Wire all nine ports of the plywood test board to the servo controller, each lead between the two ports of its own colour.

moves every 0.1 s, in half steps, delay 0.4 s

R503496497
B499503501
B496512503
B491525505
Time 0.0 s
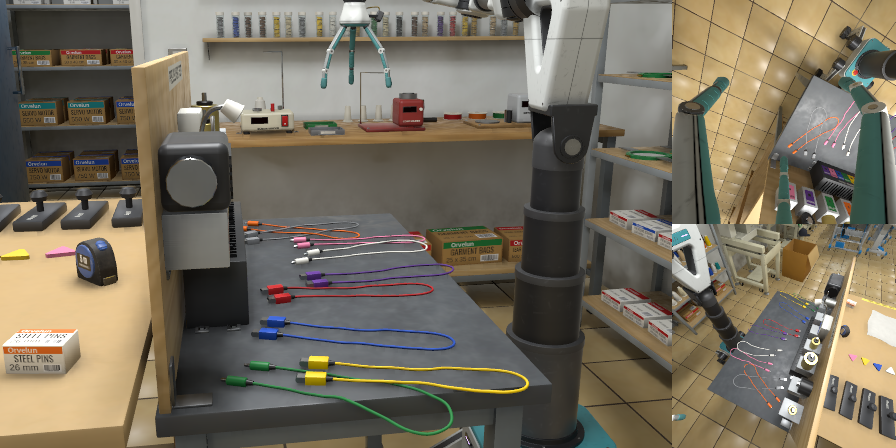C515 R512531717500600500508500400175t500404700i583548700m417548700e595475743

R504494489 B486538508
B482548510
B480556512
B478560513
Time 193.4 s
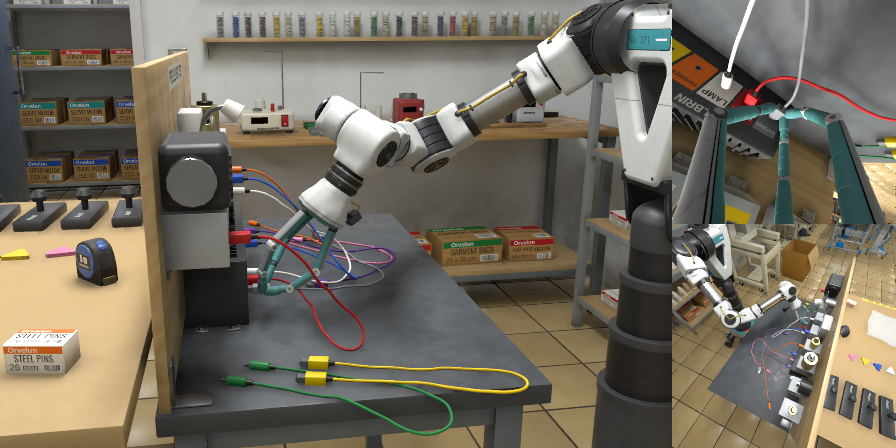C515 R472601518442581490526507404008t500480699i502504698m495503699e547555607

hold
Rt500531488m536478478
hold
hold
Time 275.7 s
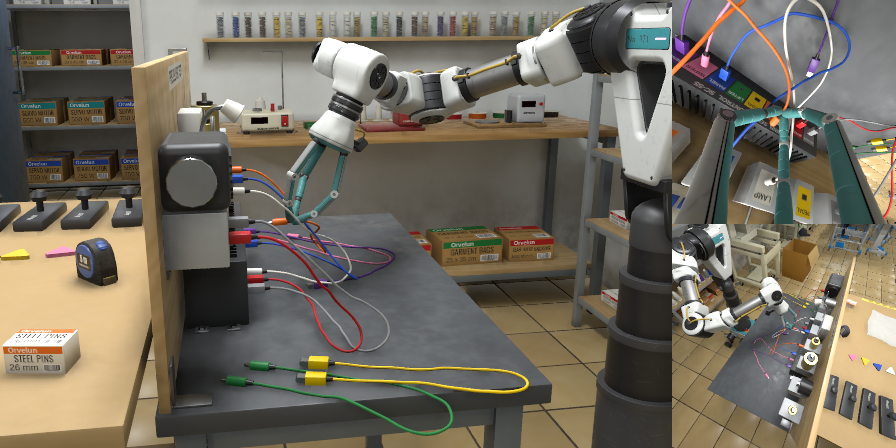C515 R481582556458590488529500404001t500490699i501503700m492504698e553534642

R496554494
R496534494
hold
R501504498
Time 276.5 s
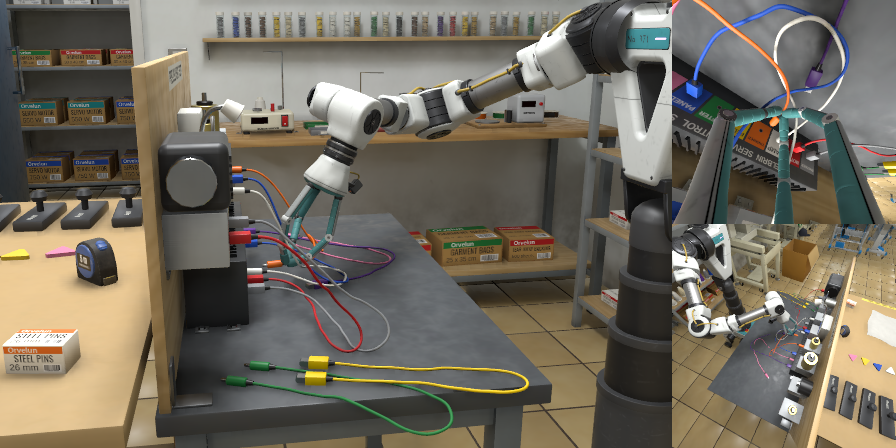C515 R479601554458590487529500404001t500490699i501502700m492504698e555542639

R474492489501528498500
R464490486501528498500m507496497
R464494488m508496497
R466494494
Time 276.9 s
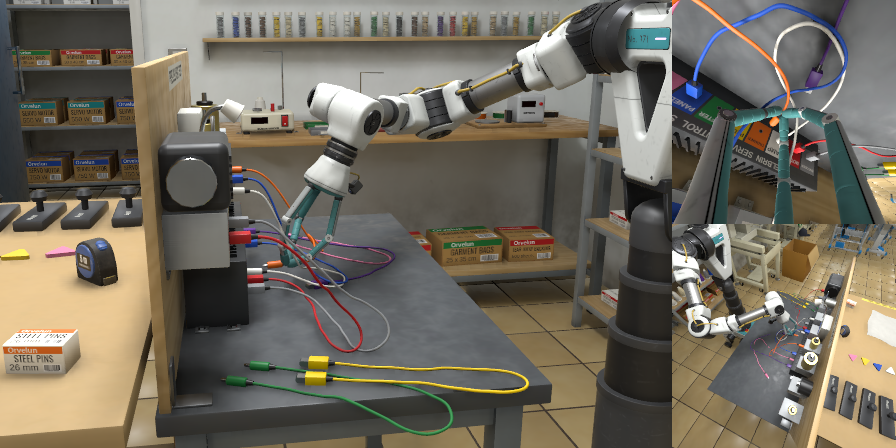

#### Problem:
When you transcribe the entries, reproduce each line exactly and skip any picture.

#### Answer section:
Wire all nine ports of the plywood test board to the servo controller, each lead between the two ports of its own colour.

moves every 0.1 s, in half steps, delay 0.4 s

R503496497
B499503501
B496512503
B491525505
Time 0.0 s
C515 R512531717500600500508500400175t500404700i583548700m417548700e595475743

R504494489 B486538508
B482548510
B480556512
B478560513
Time 193.4 s
C515 R472601518442581490526507404008t500480699i502504698m495503699e547555607

hold
Rt500531488m536478478
hold
hold
Time 275.7 s
C515 R481582556458590488529500404001t500490699i501503700m492504698e553534642

R496554494
R496534494
hold
R501504498
Time 276.5 s
C515 R479601554458590487529500404001t500490699i501502700m492504698e555542639

R474492489501528498500
R464490486501528498500m507496497
R464494488m508496497
R466494494
Time 276.9 s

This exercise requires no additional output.